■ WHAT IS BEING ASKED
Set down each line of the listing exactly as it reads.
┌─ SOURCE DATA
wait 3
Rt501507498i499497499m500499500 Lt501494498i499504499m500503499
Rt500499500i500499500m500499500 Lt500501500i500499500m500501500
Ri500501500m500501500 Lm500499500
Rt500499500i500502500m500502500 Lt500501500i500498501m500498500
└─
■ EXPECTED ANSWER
wait 3
Rt501507498i499497499m500499500 Lt501494498i499504499m500503499
Rt500499500i500499500m500499500 Lt500501500i500499500m500501500
Ri500501500m500501500 Lm500499500
Rt500499500i500502500m500502500 Lt500501500i500498501m500498500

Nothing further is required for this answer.